A number of mechanisms have been proposed for cycloserine inhibition of a range of PLP-dependent enzymes and have been collated by Olson et al. (35). In one mechanism originally proposed for the inhibition of alanine racemase, the authors speculate that the cycloserine ring of the inhibitor-PLP adduct is opened after attack by either an active site nucleophile on the enzyme or hydroxide ion (36,37). In the case of S. paucimobilis SPT Ikushiro et al. (30) proposed that hydrolysis of the ring-open adduct leads to formation of free pyridoxamine 5′-phosphate (PMP) and beta-aminooxypyruvate (Fig. 2C). They speculated that the 380 nm peak that they observed upon incubation of SPT with LCS could be due to formation of a transient oxime intermediate while the 330 nm peak is due to the ring-opened adduct prior to hydrolysis (Fig. 2C). Of interest, a similar UV-vis spectrum was obtained in a study of the interaction of LCS with ArnB, the PLP-dependent aminotransferase involved in amino arabinose biosynthesis (38). X-ray structure analysis of that inactivated enzyme revealed a bound hydroxyisoxazole-PLP adduct at the ArnB active site. Therefore it appears that LCS can interact with its target enzymes in different ways with the cycloserine ring remaining intact or undergoing ring cleavage.

Dramatic changes in the PLP absorbance spectrum of holo-SPT were also observed within 30 seconds after addition of DCS (Fig. 5B, dashed line) but changes thereafter were much slower compared to LCS, occurring over a period of ~10 hours (Fig. 5B, dotted and dot-dash lines). These spectroscopic changes correlate with the observation that DCS inactivates SPT activity at a slower rate than LCS (see Fig. 3). Loss of the 425 nm peak was accompanied by appearance of a new peak at 380 nm.
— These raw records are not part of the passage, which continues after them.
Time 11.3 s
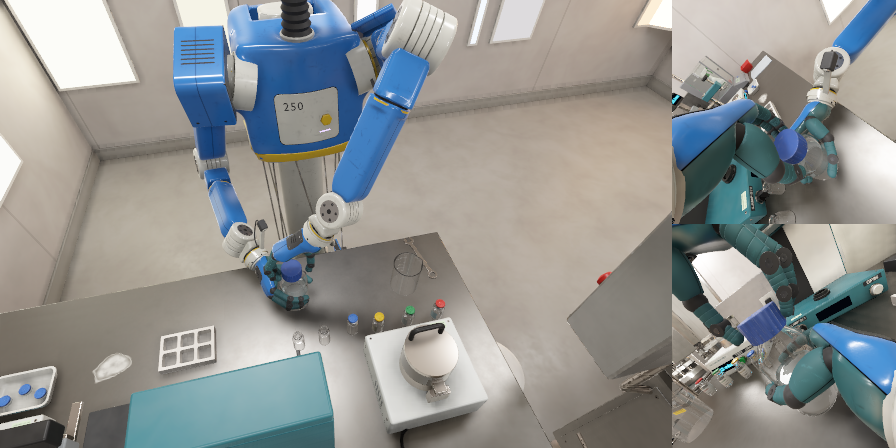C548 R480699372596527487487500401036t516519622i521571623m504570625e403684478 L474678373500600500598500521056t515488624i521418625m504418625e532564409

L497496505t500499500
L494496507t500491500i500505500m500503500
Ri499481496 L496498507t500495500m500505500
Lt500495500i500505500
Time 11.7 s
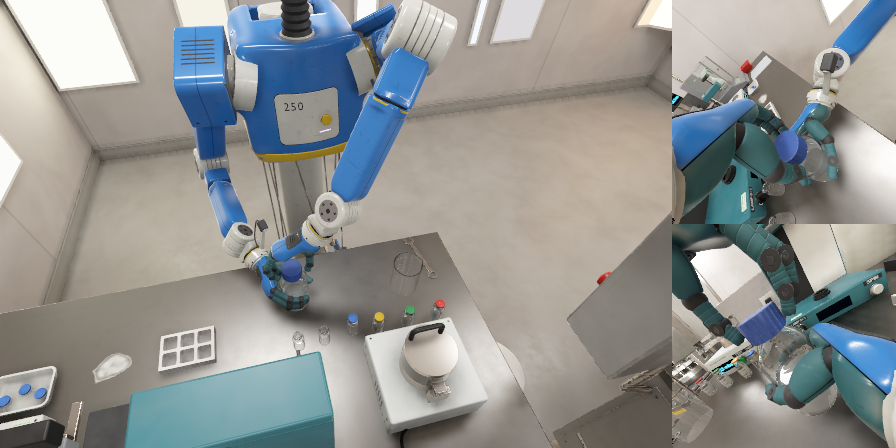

Over time (~2-10 hrs) this peak shifted to 365 nm along with the slow appearance of a pronounced, broad shoulder with λmax at 330 nm. In contrast to the changes that occurred in the presence of LCS the 380 nm peak was the most dominant and not the 330 nm peak. Since DCS is a much slower inhibitor than LCS a build-up of intermediates along with slower formation of products might be expected and tends to agree with Ikushiro’s proposition (30) that the LCS-derived 380 nm peak could be that of an oxime intermediate, while the slow build-up of products is represented by the slowly-formed 330 nm shoulder.
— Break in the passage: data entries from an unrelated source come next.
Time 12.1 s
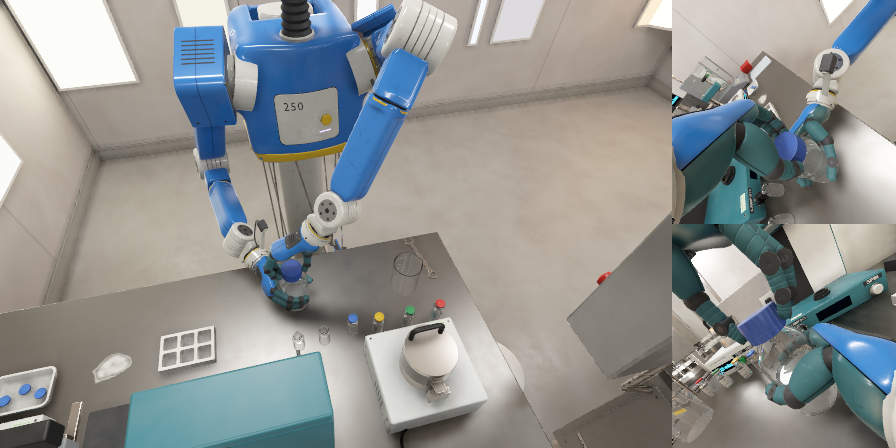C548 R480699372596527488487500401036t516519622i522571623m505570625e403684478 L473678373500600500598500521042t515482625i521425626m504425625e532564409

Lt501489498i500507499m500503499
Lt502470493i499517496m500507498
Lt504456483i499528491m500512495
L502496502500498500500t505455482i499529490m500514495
The UV-vis spectra of holo-SPT in the presence of LCS and DCS (Fig. 5A and 5B) are very different to each other. In contrast, the spectra of free PLP in the presence of both CS enantiomers are identical and display maxima at 360 nm (Supplementary Fig. 1A and 1B). Therefore it is clear that the enzyme does not simply accommodate a PLP-cycloserine aldimine that is formed between the cofactor and inhibitor in solution. The new 330 nm peak observed in the spectrum of the enzyme in the presence of both CS enantiomers is similar to the λmax (320 nm) for free PMP (Supplementary Fig. 1C) and could be due to bound PMP.
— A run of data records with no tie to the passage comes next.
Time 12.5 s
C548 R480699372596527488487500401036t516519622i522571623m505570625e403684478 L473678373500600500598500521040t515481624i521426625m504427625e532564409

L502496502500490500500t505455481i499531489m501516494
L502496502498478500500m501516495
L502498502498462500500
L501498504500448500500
Identification of SPT-cycloserine reaction products by LC-MS

The reaction products after inactivation of SPT by both CS enantiomers were analysed by LC ESI-MS (Supplementary Fig. 2). After 30 mins inactivation, low molecular weight products were separated from the protein by centrifugation through a filter with a 3 kDa cut-off. Analysis of this sample by LC ESI-MS showed a peak in the single ion monitoring (SIM) at m/z = 248 with a total ion count (TIC) above background at 2.8 min that corresponds to PMP (Supplementary Fig. 2B). We were unable to detect an ion above background corresponding to the aminooxyaldehyde so the filtrate was derivatised with 2,4-dinitrophenylhydrazine (2,4-DNP) to form the corresponding hydrazone (chemical formula C8H9N5O5 = 255.06, Supplementary Fig. 2A). When the 2,4-DNP derivatised sample was analysed by LC-MS a clear peak eluted from the C18 column at 3.1 minutes that ionized very well above background (Supplementary Fig. 2C). Electrospray MS analysis of this peak revealed it to have m/z = 256 (Supplementary Fig. 2C) which corresponds to the [M+H]+ ion of the 2,4-DNP derivative of β-aminooxyacetaldehyde derived from LCS. No peaks were observed for free PLP and a 2,4-DNP derivative of the PLP aldehyde. These peaks were not observed for control SPT samples treated in the same way but in the absence of cycloserine (data not shown). We carried out a similar analysis of SPT after incubation with DCS. We observed the same peaks as seen in the LCS analysis but the total ion counts were much lower overall and the UV trace was more complicated, unsurprising given the slower rate of reaction with this enantiomer (data not shown). We conclude that LCS inactivation of SPT results in the formation of PMP and β-aminooxyacetaldehyde from the cycloserine ring.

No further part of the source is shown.